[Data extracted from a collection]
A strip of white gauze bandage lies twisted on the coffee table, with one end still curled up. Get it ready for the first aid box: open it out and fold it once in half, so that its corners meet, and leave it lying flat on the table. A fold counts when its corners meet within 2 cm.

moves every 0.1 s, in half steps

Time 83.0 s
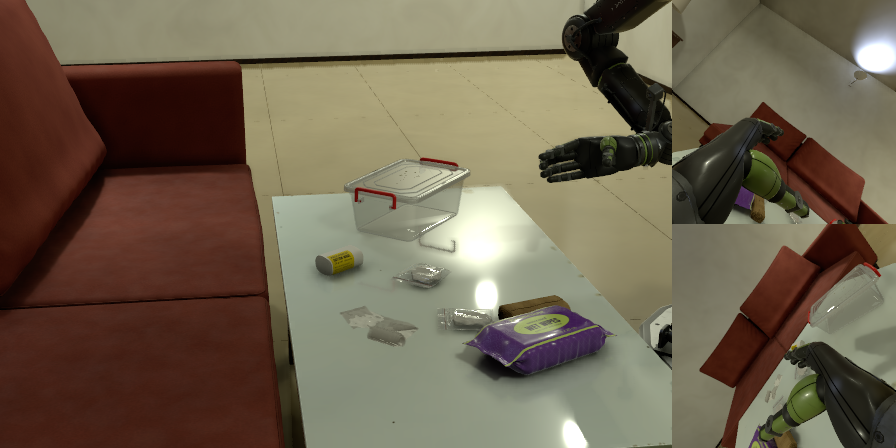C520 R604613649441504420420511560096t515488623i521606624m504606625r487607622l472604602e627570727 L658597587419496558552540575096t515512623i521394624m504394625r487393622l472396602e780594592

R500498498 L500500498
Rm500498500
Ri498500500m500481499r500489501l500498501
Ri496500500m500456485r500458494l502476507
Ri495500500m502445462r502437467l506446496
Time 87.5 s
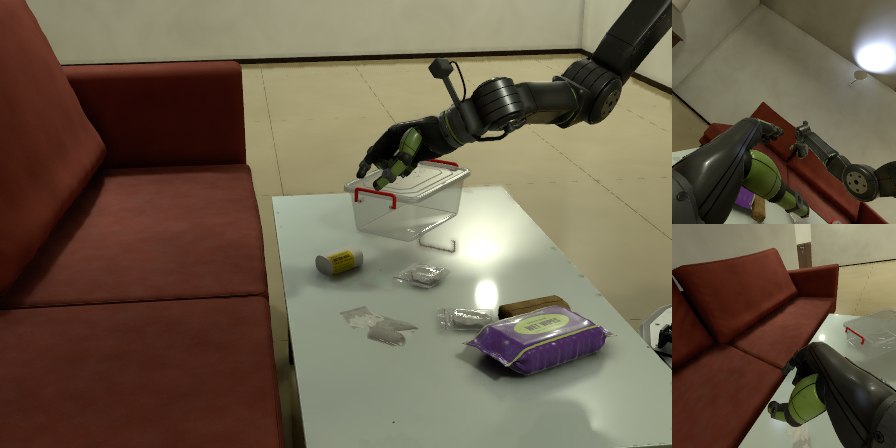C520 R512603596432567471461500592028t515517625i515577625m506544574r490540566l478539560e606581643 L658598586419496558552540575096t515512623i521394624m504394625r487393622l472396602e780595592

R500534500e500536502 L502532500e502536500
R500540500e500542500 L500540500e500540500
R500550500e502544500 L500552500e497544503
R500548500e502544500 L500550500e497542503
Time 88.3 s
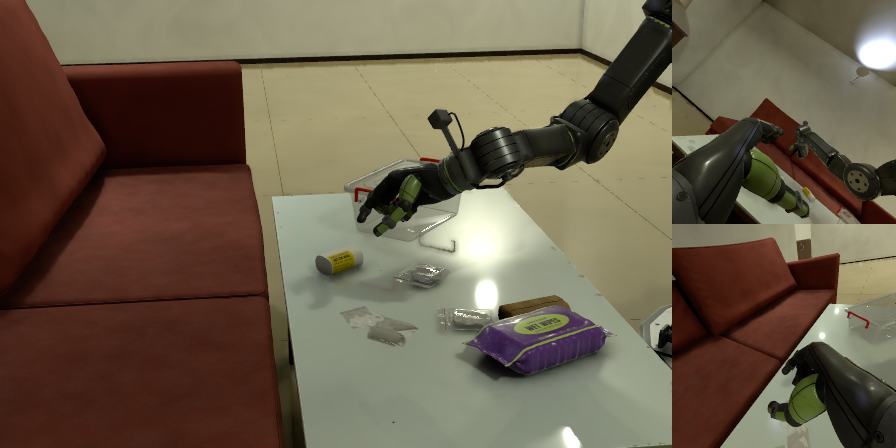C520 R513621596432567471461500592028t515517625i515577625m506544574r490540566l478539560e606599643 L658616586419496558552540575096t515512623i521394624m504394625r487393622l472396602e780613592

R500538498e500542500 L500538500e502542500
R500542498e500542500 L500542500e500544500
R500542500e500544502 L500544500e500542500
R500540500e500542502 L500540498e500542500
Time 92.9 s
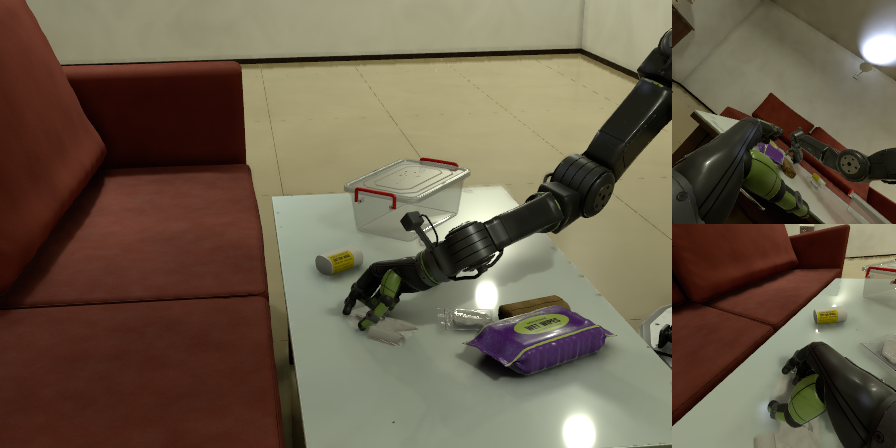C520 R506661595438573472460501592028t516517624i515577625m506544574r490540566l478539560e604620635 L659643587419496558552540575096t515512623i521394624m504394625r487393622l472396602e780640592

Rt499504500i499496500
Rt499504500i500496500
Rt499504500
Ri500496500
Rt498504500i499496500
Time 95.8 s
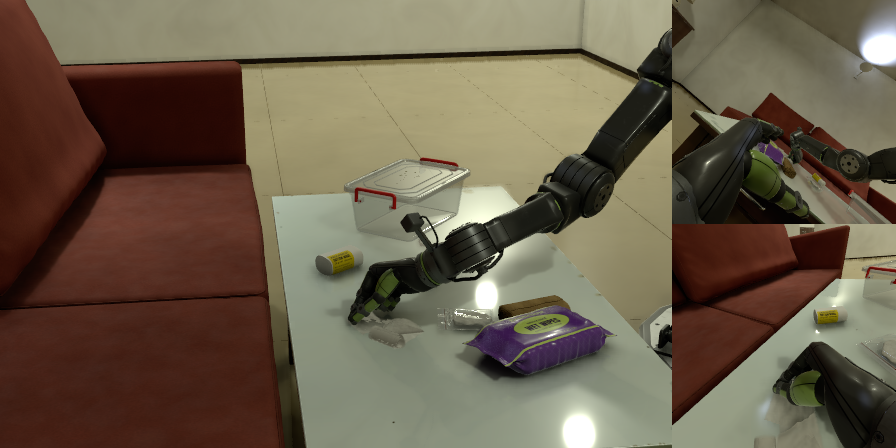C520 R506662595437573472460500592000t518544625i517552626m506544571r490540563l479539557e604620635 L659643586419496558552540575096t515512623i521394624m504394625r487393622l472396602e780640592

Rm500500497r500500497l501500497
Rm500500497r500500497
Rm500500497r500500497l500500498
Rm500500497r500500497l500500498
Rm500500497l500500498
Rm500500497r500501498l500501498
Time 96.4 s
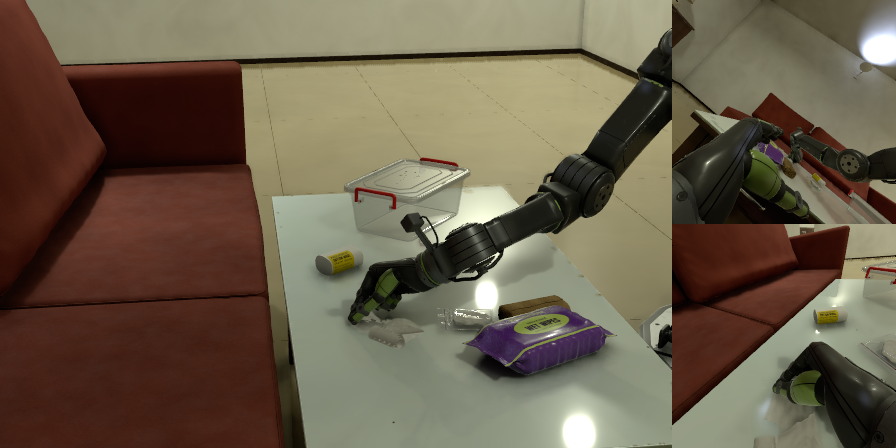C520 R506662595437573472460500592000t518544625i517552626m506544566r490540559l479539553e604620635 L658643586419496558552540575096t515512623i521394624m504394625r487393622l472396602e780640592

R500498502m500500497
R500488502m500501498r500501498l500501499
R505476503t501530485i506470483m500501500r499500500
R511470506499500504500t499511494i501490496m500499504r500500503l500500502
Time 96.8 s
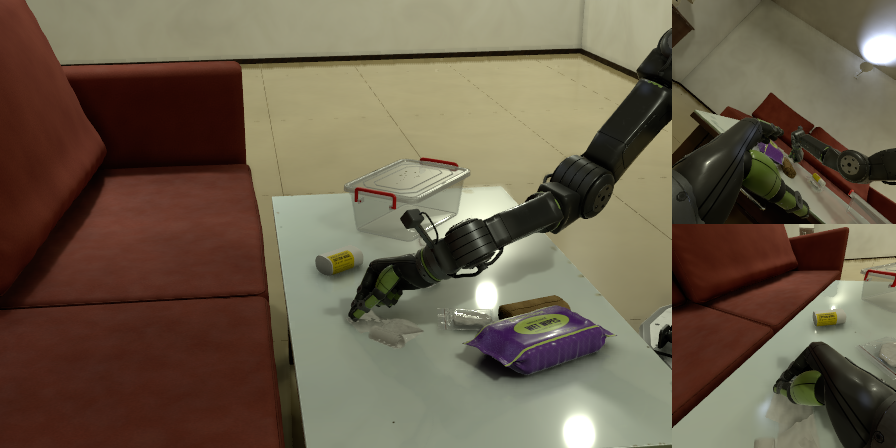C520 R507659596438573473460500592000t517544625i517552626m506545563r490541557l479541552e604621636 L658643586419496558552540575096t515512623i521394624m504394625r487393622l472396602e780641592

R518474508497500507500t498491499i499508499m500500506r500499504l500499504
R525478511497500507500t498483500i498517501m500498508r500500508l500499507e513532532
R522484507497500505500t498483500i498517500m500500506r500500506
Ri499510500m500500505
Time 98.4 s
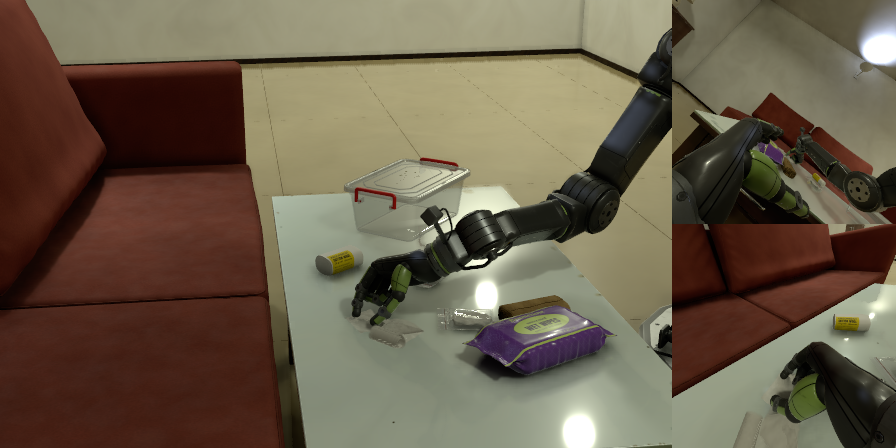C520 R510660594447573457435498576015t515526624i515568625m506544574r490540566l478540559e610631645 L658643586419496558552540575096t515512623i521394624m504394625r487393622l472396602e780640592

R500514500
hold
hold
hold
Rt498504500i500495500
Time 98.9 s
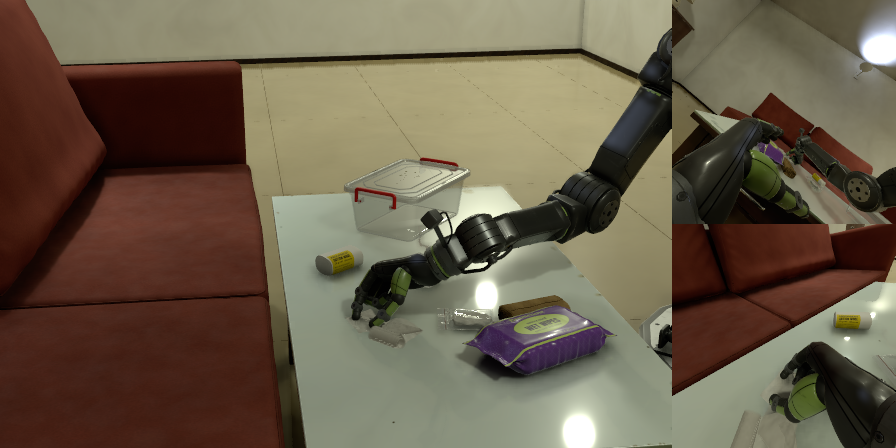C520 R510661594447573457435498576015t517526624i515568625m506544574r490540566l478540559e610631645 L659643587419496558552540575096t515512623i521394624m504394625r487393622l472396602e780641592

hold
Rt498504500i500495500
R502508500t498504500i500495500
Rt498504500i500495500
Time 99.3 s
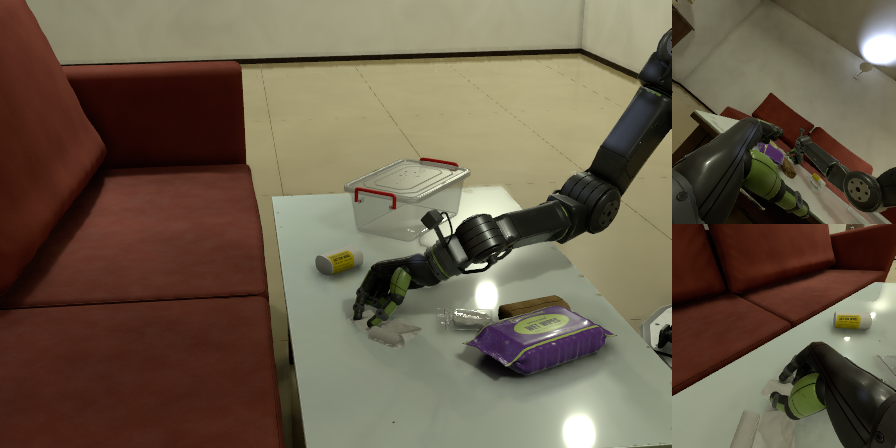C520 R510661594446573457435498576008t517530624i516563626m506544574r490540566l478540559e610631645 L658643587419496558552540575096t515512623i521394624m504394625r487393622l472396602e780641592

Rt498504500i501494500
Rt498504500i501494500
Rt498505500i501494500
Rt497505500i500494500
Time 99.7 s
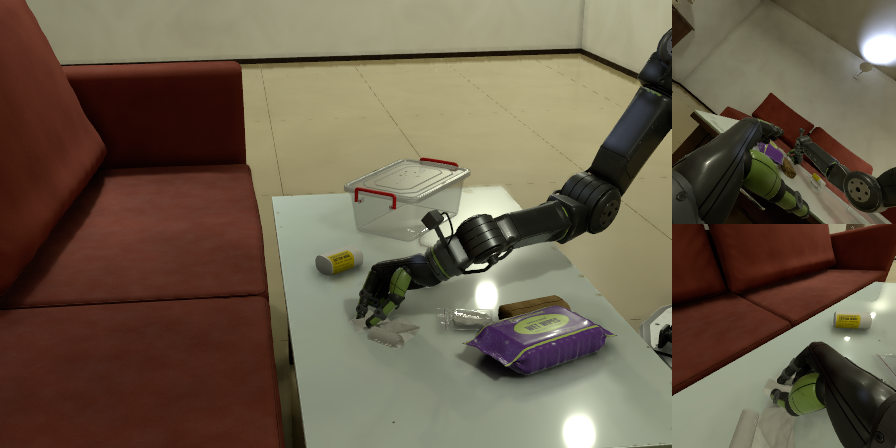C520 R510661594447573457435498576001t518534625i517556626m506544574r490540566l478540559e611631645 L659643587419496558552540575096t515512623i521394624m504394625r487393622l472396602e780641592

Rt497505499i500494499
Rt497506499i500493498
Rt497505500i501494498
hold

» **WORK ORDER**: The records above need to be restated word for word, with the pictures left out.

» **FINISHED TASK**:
A strip of white gauze bandage lies twisted on the coffee table, with one end still curled up. Get it ready for the first aid box: open it out and fold it once in half, so that its corners meet, and leave it lying flat on the table. A fold counts when its corners meet within 2 cm.

moves every 0.1 s, in half steps

Time 83.0 s
C520 R604613649441504420420511560096t515488623i521606624m504606625r487607622l472604602e627570727 L658597587419496558552540575096t515512623i521394624m504394625r487393622l472396602e780594592

R500498498 L500500498
Rm500498500
Ri498500500m500481499r500489501l500498501
Ri496500500m500456485r500458494l502476507
Ri495500500m502445462r502437467l506446496
Time 87.5 s
C520 R512603596432567471461500592028t515517625i515577625m506544574r490540566l478539560e606581643 L658598586419496558552540575096t515512623i521394624m504394625r487393622l472396602e780595592

R500534500e500536502 L502532500e502536500
R500540500e500542500 L500540500e500540500
R500550500e502544500 L500552500e497544503
R500548500e502544500 L500550500e497542503
Time 88.3 s
C520 R513621596432567471461500592028t515517625i515577625m506544574r490540566l478539560e606599643 L658616586419496558552540575096t515512623i521394624m504394625r487393622l472396602e780613592

R500538498e500542500 L500538500e502542500
R500542498e500542500 L500542500e500544500
R500542500e500544502 L500544500e500542500
R500540500e500542502 L500540498e500542500
Time 92.9 s
C520 R506661595438573472460501592028t516517624i515577625m506544574r490540566l478539560e604620635 L659643587419496558552540575096t515512623i521394624m504394625r487393622l472396602e780640592

Rt499504500i499496500
Rt499504500i500496500
Rt499504500
Ri500496500
Rt498504500i499496500
Time 95.8 s
C520 R506662595437573472460500592000t518544625i517552626m506544571r490540563l479539557e604620635 L659643586419496558552540575096t515512623i521394624m504394625r487393622l472396602e780640592

Rm500500497r500500497l501500497
Rm500500497r500500497
Rm500500497r500500497l500500498
Rm500500497r500500497l500500498
Rm500500497l500500498
Rm500500497r500501498l500501498
Time 96.4 s
C520 R506662595437573472460500592000t518544625i517552626m506544566r490540559l479539553e604620635 L658643586419496558552540575096t515512623i521394624m504394625r487393622l472396602e780640592

R500498502m500500497
R500488502m500501498r500501498l500501499
R505476503t501530485i506470483m500501500r499500500
R511470506499500504500t499511494i501490496m500499504r500500503l500500502
Time 96.8 s
C520 R507659596438573473460500592000t517544625i517552626m506545563r490541557l479541552e604621636 L658643586419496558552540575096t515512623i521394624m504394625r487393622l472396602e780641592

R518474508497500507500t498491499i499508499m500500506r500499504l500499504
R525478511497500507500t498483500i498517501m500498508r500500508l500499507e513532532
R522484507497500505500t498483500i498517500m500500506r500500506
Ri499510500m500500505
Time 98.4 s
C520 R510660594447573457435498576015t515526624i515568625m506544574r490540566l478540559e610631645 L658643586419496558552540575096t515512623i521394624m504394625r487393622l472396602e780640592

R500514500
hold
hold
hold
Rt498504500i500495500
Time 98.9 s
C520 R510661594447573457435498576015t517526624i515568625m506544574r490540566l478540559e610631645 L659643587419496558552540575096t515512623i521394624m504394625r487393622l472396602e780641592

hold
Rt498504500i500495500
R502508500t498504500i500495500
Rt498504500i500495500
Time 99.3 s
C520 R510661594446573457435498576008t517530624i516563626m506544574r490540566l478540559e610631645 L658643587419496558552540575096t515512623i521394624m504394625r487393622l472396602e780641592

Rt498504500i501494500
Rt498504500i501494500
Rt498505500i501494500
Rt497505500i500494500
Time 99.7 s
C520 R510661594447573457435498576001t518534625i517556626m506544574r490540566l478540559e611631645 L659643587419496558552540575096t515512623i521394624m504394625r487393622l472396602e780641592

Rt497505499i500494499
Rt497506499i500493498
Rt497505500i501494498
hold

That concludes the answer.